Read a text file directly as vector of SVectors


#1

Here is my try:

function read_dataset(filename, V::Type{SVector{D, T}}, sep::Char = ',') where {D, T}

    data = SVector{D, T}[]
    open(filename) do io
        for ss in eachline(io)
            s = split(ss, sep)
            push!(data, V(ntuple(k -> parse(T, s[k]), Val(D))))
        end
    end
    return data
end

I feel like this is completely “wrong” though, because when I checked the source code for readdlm it seems super complicated and to understand it I would have to go very deep.

So my simple question is if there is already an existing method that loads a text file directly as a Vector{SVector} and not as a Matrix?

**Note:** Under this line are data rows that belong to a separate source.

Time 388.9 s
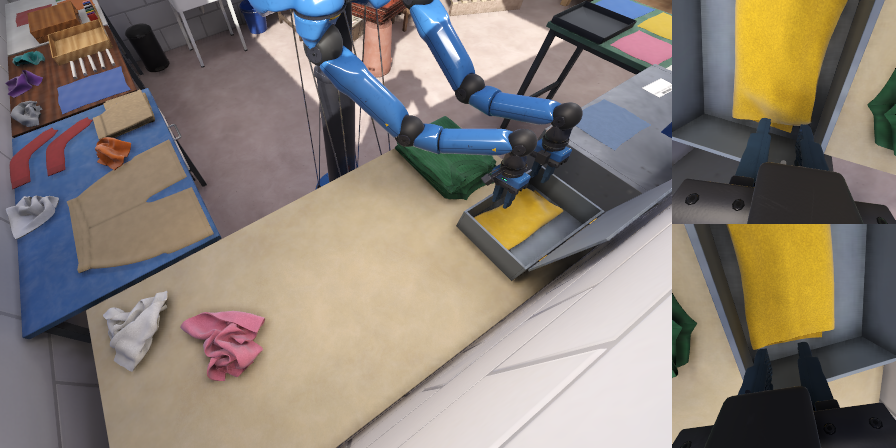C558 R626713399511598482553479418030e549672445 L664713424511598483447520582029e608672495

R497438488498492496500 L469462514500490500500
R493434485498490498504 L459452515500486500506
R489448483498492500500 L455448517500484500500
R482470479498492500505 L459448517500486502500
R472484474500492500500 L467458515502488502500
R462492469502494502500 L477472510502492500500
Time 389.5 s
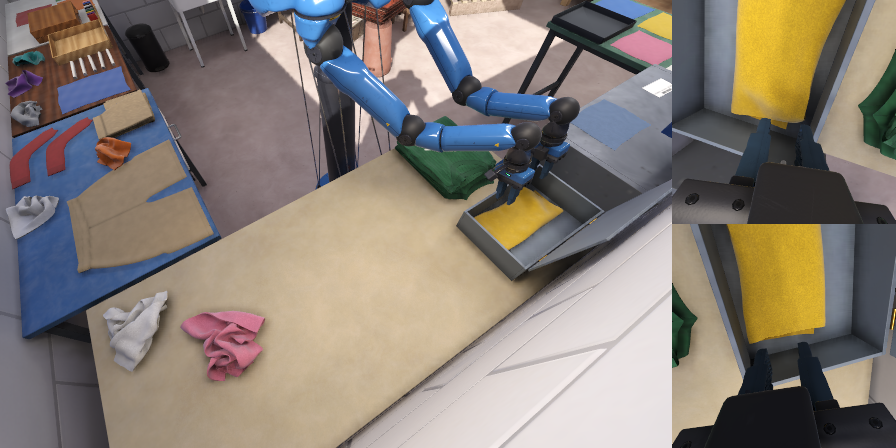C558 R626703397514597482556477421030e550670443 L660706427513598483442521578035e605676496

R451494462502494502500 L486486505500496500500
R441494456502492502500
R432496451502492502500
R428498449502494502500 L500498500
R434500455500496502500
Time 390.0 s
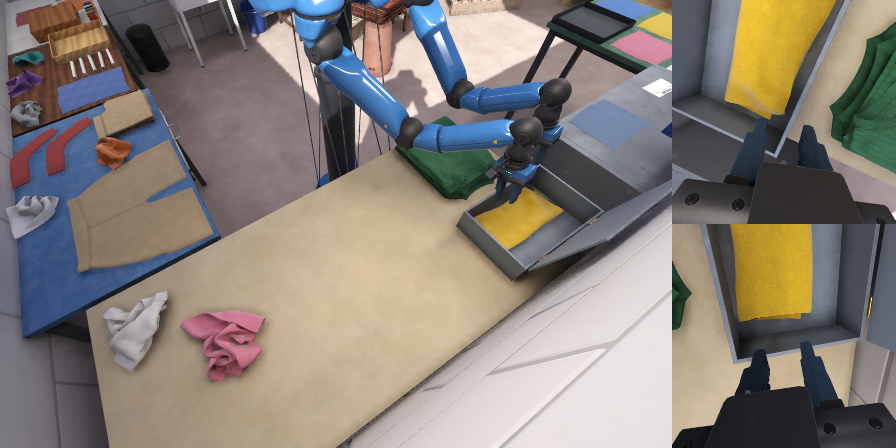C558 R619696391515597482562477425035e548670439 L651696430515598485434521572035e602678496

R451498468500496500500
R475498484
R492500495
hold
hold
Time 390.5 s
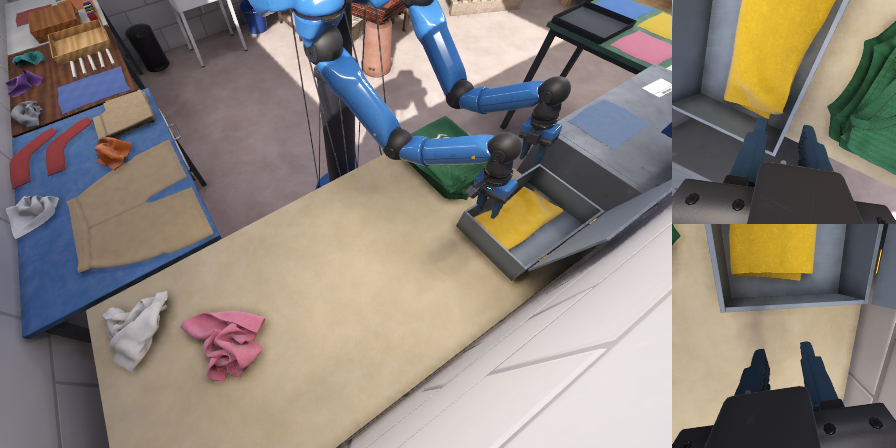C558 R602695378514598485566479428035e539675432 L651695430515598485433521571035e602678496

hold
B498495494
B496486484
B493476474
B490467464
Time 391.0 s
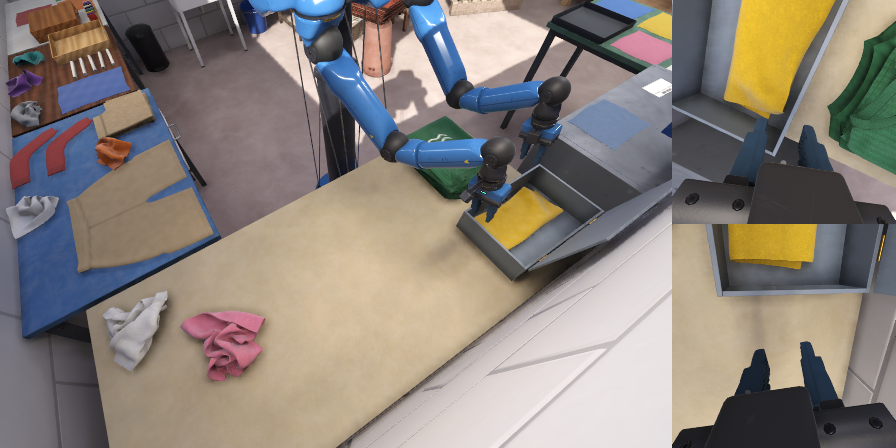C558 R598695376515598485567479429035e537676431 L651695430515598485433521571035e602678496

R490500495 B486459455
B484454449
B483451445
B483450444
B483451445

Notice : Reinterpret cannot work here because for 99.9% of datafiles I will need to load, the row axis is the “SVector” axis, and the column axis gives the discrete data points, e.g.:

-0.3999999999999999,0.3
1.076,-0.11999999999999997
-0.7408864000000001,0.32280000000000003
0.554322279213056,-0.22226592

etc. This means that I would first need to transpose the matrix, which does not really seem efficient?


#2

Not sure if there is a faster way, but why not just read it to a vector, line by line, then reinterpret at the end? If u know the size of the vector, u can also use sizehint! to allocate once.


#3
  1. How can I tell the size of the vector I will need? Is there a function that tells me how many lines the file will have?
  2. Isn’t the way reinterpret works changed in 0.7?

#4

You have to read the file, eg with readline and just count, or read by byte and just count the \ns, adjusting for whether the last line has a terminating newline or not.

But a single pass with push! should be faster; you can always do a sizehint! at the end.


#5

Okay I clearly do not get it, so please explain a bit more…

After I have finished reading each line, I will already have pushed all the data in the vector. Thus I will also have counted everything and already filled my vector.

What is the meaning of sizehint! then? It is completely meaningless, right? I truly don’t get how sizehint! can be used at “the end”.


#6

There is countlines but it will read the file anyways. If memory is not a problem, you can use readlines to read all lines at once in a string vector then call length. Benchmarking both would be interesting. Also if you have full control over the format, then encoding this information in the first line would probably be the fastest.

Not sure about the second question.


#7

Sorry, I meant resize!. I am under the impression that it will free the extra storage, but I may be misreading the code.